You build your truth in stone, I stack mine up in clay

We tend to what divides us, and let the roots decay

There's a question in the silence that neither wants to ask

Why we can't tear this wall down, instead we hold our masks

Gaslight and misinformation, both play our twisted game

But through the smoke, I wonder—do we even know our names?

Rivals in our trenches, staring across the line

We’re just two stubborn hearts, convinced that we're both right

No trust, no truth, no healing, just distance and despair

We're mending walls between us, and neither of us cares

Rivals in our trenches, where the healing never starts

We've drawn the lines in dirt, but we’ve both torn apart

"Good fences make good neighbors," so you always say

But what’s a wall that shuts us out, but keeps the hurt in play?

If I just reach across the line, could we somehow build a bridge?

Or are we forever digging deep into this bitter ridge?
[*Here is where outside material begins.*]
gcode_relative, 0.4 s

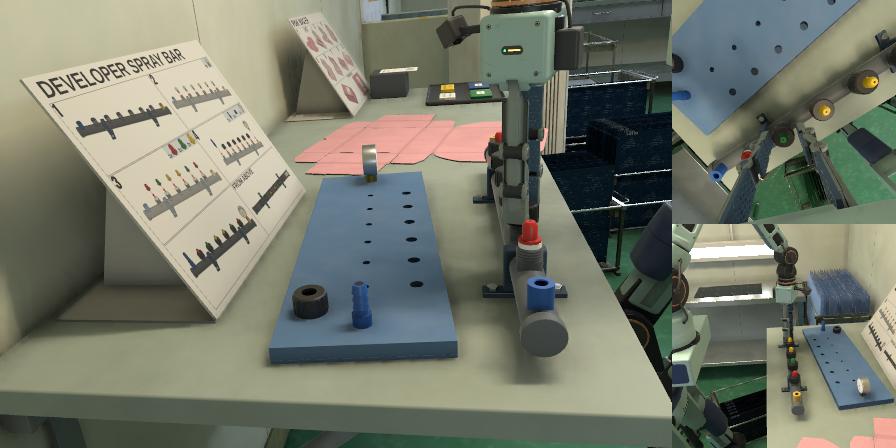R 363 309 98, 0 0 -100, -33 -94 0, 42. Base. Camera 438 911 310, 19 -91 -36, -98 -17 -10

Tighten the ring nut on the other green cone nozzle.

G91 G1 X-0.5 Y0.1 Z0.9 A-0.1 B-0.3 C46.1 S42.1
Rivals in our trenches, staring across the line

We’re just two stubborn hearts, convinced that we're both right

No trust, no truth, no healing, just distance and despair

We're mending walls between us, and neither of us cares

Rivals in our trenches, where the healing never starts

We've drawn the lines in dirt, but we’ve both torn apart

We built these walls so high, thinking they’d protect

But all we've done is trap ourselves in the space where we forget

That rivals in the trenches are just people, after all

Who've built their walls so strong, they can't hear the other’s call

 

Here is Frost's poem for comparison- 

Mending Wall by Robert Frost

The narrative is that two neighbors meet each spring to mend a rock wall between their properties. The applications are deep and powerful to our discussion here:

Something there is that doesn’t love a wall,
That sends the frozen-ground-swell under it,
And spills the upper boulders in the sun;
And makes gaps even two can pass abreast.
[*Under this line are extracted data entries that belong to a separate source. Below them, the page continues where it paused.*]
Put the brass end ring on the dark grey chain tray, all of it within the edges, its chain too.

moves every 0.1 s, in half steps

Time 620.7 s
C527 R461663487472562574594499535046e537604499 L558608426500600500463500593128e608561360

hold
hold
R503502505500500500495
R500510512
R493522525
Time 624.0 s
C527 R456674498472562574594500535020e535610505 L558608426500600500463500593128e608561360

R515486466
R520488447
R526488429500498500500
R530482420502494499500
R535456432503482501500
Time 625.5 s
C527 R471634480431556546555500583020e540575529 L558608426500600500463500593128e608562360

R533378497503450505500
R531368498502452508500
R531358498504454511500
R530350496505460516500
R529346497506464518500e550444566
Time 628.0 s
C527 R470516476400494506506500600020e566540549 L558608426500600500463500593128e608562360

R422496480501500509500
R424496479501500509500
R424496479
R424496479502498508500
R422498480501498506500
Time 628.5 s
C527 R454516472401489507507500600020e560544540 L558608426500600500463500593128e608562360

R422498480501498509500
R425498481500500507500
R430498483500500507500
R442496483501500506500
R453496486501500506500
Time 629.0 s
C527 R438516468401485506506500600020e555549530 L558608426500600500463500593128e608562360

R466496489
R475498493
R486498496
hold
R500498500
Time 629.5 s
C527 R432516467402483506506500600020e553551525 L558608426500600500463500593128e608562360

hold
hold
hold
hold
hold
The work of hunters is another thing:
I have come after them and made repair
Where they have left not one stone on a stone,
But they would have the rabbit out of hiding,
To please the yelping dogs. The gaps I mean,

No one has seen them made or heard them made,
But at spring mending-time we find them there.

I let my neighbor know beyond the hill;
And on a day we meet to walk the line
And set the wall between us once again.

We keep the wall between us as we go.

To each the boulders that have fallen to each.
And some are loaves and some so nearly balls
We have to use a spell to make them balance:

‘Stay where you are until our backs are turned!’

We wear our fingers rough with handling them.
Oh, just another kind of out-door game,

One on a side. It comes to little more:
There where it is we do not need the wall:

He is all pine and I am apple orchard.
My apple trees will never get across
And eat the cones under his pines, I tell him.
He only says, ‘Good fences make good neighbors.’

Spring is the mischief in me, and I wonder
If I could put a notion in his head:

‘Why do they make good neighbors? Isn’t it

Where there are cows? But here there are no cows.

Before I built a wall I’d ask to know
What I was walling in or walling out,
And to whom I was like to give offense.